Texte(s): Blaise Guignard
Photo(s): Blaise Guignard

Questions à Nathaniel Schmid, spécialiste en production animale au FiBL

À quoi prêter attention avant de se lancer?

D’abord à bien se renseigner et récolter l’expérience de collègues; ensuite s’assurer que l’on aura le temps d’assumer le travail supplémentaire, et suffisamment d’espace propre et muni de structures pour déplacer le poulailler. Et, au-delà de 250 poules, avoir un marché avant d’investir est indispensable.

Est-il obligatoire de déplacer le poulailler mobile?

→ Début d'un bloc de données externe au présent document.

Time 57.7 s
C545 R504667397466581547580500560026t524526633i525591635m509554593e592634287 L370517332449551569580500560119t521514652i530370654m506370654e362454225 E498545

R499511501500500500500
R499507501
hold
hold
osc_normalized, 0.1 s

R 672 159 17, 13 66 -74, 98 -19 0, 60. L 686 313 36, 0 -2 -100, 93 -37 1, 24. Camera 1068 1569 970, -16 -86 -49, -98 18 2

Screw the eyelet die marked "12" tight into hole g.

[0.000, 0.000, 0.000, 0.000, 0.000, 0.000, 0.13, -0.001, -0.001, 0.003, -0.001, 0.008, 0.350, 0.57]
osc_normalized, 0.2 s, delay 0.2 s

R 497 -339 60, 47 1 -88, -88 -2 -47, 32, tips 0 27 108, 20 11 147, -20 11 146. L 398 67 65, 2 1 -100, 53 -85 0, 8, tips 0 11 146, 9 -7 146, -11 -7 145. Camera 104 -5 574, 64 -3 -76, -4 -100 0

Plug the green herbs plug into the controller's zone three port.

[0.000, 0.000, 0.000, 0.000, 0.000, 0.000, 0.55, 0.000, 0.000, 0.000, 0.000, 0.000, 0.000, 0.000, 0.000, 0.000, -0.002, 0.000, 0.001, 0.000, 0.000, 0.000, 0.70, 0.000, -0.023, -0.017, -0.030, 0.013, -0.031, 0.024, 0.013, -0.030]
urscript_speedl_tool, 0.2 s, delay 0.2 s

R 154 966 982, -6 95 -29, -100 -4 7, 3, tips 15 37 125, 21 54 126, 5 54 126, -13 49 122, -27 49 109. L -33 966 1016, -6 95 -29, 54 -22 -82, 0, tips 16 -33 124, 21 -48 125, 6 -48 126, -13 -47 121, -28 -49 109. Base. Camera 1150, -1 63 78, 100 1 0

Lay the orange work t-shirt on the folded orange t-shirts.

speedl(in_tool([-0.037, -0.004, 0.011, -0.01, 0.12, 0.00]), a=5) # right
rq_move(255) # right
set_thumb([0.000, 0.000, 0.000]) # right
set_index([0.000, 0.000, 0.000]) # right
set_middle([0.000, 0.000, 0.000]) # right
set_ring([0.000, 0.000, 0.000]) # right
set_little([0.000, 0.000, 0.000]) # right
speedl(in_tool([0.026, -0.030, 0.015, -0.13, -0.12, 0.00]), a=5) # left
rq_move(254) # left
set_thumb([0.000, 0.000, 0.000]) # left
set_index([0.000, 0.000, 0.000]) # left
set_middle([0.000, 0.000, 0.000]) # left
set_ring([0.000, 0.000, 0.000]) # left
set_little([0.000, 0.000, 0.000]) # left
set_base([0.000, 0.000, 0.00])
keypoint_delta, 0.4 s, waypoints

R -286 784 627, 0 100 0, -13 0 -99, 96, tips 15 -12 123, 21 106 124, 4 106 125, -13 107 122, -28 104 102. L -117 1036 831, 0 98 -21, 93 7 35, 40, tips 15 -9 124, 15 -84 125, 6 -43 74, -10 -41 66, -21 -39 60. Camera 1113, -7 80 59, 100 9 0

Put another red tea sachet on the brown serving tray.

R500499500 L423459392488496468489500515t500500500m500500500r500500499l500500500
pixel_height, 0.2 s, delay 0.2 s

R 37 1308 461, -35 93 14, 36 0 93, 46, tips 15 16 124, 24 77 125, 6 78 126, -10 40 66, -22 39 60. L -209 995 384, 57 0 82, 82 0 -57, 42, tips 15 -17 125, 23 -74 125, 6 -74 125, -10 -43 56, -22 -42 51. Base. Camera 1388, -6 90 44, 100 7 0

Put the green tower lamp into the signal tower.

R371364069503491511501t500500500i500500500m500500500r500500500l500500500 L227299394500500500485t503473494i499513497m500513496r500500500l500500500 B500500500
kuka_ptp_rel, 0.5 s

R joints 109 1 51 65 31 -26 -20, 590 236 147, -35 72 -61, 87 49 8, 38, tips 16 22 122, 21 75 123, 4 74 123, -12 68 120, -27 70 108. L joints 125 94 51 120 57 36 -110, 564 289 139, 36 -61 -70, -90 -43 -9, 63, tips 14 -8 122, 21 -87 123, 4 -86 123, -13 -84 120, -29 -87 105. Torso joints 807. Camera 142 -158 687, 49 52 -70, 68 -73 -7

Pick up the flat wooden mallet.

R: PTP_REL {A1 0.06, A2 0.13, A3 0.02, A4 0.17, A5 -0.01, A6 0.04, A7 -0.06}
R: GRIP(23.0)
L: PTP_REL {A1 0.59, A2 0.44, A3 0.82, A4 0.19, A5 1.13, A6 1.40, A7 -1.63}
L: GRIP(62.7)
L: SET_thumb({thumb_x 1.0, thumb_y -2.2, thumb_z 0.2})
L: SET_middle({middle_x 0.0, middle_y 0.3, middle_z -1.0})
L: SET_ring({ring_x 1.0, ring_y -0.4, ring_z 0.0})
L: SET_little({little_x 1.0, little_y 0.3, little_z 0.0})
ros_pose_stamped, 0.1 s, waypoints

Non. On conseille un rythme de déplacement de 7 à 15 jours en fonction de la grandeur des parcs et des structures à disposition. Si un poulailler mobile n’est jamais déplacé, les exigences en matière de structuration du pâturage sont appliquées, sachant que le parc sera rapidement dégradé en terrain nu.

Les œufs de poule en pâture sont-ils meilleurs, plus sains?

Une rotation rapide sur des pâtures de qualité donne à la poule accès à des nutriments importants pour la composition de l’œuf ainsi qu’aux insectes et autres petits animaux absents des fourrages standards. Cette alimentation plus proche des besoins naturels de l’animal entraîne forcément une amélioration des qualités de l’œuf.